As mentioned elsewhere in the documentation, Buttonwood’s Tranche protocol is a foundational set of contracts that can be used to build numerous financial instruments. One of these financial instruments is long-term debt, which is the basis for large sums of liquidity in financial markets.

Although short term lending and decentralized exchanges have found product market fit during the previous cycle, DeFi is yet to solve for medium to long-term borrowing. A main reason stems from the volatility of crypto, which is amplified due to a type of leverage known as margin leverage—quick and drastic drops in underlying collateral value commonly result in failure to meet margin calls, and lead to cascading liquidations.

Our first product, ButtonZero, is a long-term debt market. It features crypto-backed zero-coupon bonds, that unlike with existing protocols, are non-callable. This means ButtonZero can offer “safe borrowing” — zero liquidations, zero margin calls, and…zero worries.

For borrowers, ButtonZero allows retail users to “borrow like a king”, receiving the same rates as the largest foundations by simply depositing the right collateral asset (ETH, wBTC, & AMPL).

Borrowers can either deposit collateral and 'Sell Bonds' on the spot market, or place an 'Ask Order' and wait for a more desirable discount. Upon the sale of bonds, borrowers receive cash (USDT) with which they won’t have to pay back (or “top up”) for six months, no matter what fluctuations the underlying asset experiences. They also receive Z-Tranches, which we will touch on soon.

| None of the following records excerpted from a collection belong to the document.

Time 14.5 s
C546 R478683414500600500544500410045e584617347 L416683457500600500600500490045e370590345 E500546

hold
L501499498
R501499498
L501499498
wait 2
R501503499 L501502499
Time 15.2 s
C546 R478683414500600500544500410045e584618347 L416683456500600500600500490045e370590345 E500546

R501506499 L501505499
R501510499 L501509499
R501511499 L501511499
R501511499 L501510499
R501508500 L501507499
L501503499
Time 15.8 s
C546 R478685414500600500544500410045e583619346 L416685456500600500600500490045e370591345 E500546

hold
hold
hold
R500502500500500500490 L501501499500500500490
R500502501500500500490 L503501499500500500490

For lenders, ButtonZero lets them choose their risk tolerance in two ways:

  1. Lenders select which collateral asset pool (BTC, ETH, AMPL) they want to lend cash (USDT) to

  2. Lenders select the level of price risk they want to take: safe tranche (A) or riskier Tranche (B)

The discount that lenders receive is determined by the market environment and how much risk the lenders take on (in terms of collateral asset and tranche). The rate becomes fixed upon purchase of the bond.

Rather than buying bonds on the spot market, lenders can provide liquidity at a specified price. They then wait for the value of the tranche tokens to fall to their price, which triggers a bond purchase. Functioning like a limit order, this enables lenders to lock in a discount rate.